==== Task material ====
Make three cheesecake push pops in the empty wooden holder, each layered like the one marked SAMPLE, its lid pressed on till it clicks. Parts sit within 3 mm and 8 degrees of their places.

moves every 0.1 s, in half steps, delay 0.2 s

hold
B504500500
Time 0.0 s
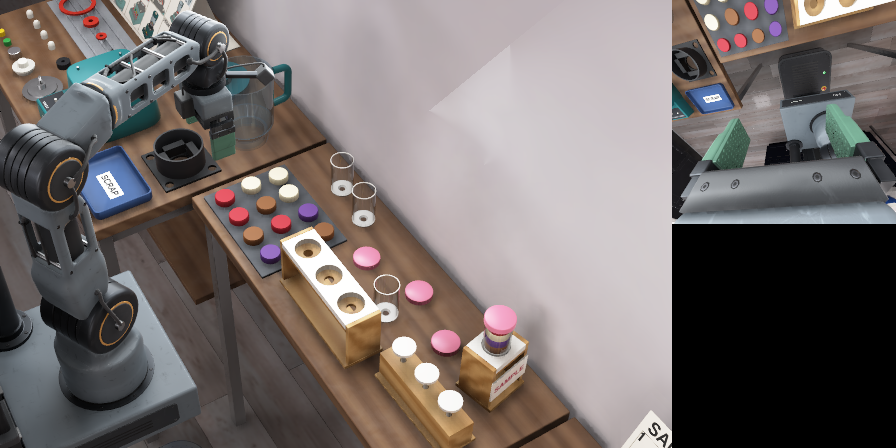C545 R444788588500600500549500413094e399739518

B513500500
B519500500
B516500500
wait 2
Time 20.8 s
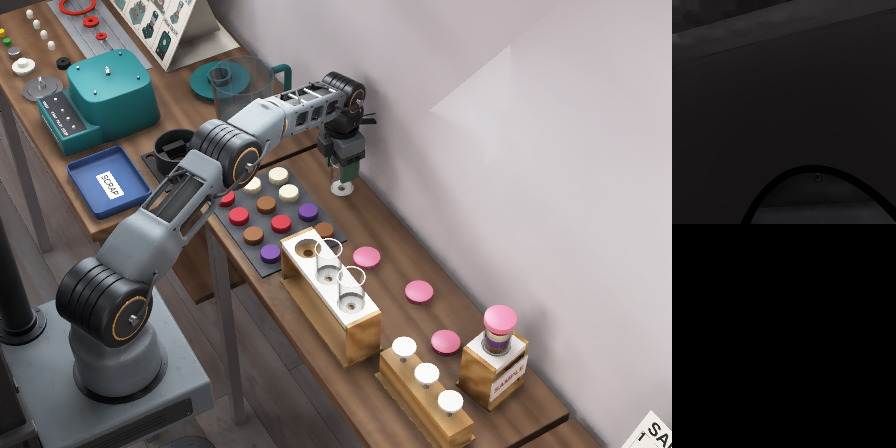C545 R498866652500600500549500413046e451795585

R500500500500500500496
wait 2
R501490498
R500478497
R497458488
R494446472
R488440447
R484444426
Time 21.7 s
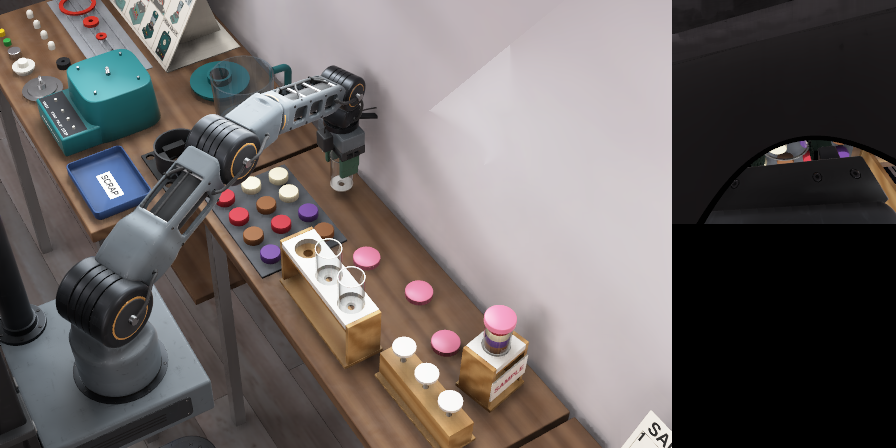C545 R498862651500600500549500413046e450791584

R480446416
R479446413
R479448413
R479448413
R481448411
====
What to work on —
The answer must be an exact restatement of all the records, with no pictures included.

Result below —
Make three cheesecake push pops in the empty wooden holder, each layered like the one marked SAMPLE, its lid pressed on till it clicks. Parts sit within 3 mm and 8 degrees of their places.

moves every 0.1 s, in half steps, delay 0.2 s

hold
B504500500
Time 0.0 s
C545 R444788588500600500549500413094e399739518

B513500500
B519500500
B516500500
wait 2
Time 20.8 s
C545 R498866652500600500549500413046e451795585

R500500500500500500496
wait 2
R501490498
R500478497
R497458488
R494446472
R488440447
R484444426
Time 21.7 s
C545 R498862651500600500549500413046e450791584

R480446416
R479446413
R479448413
R479448413
R481448411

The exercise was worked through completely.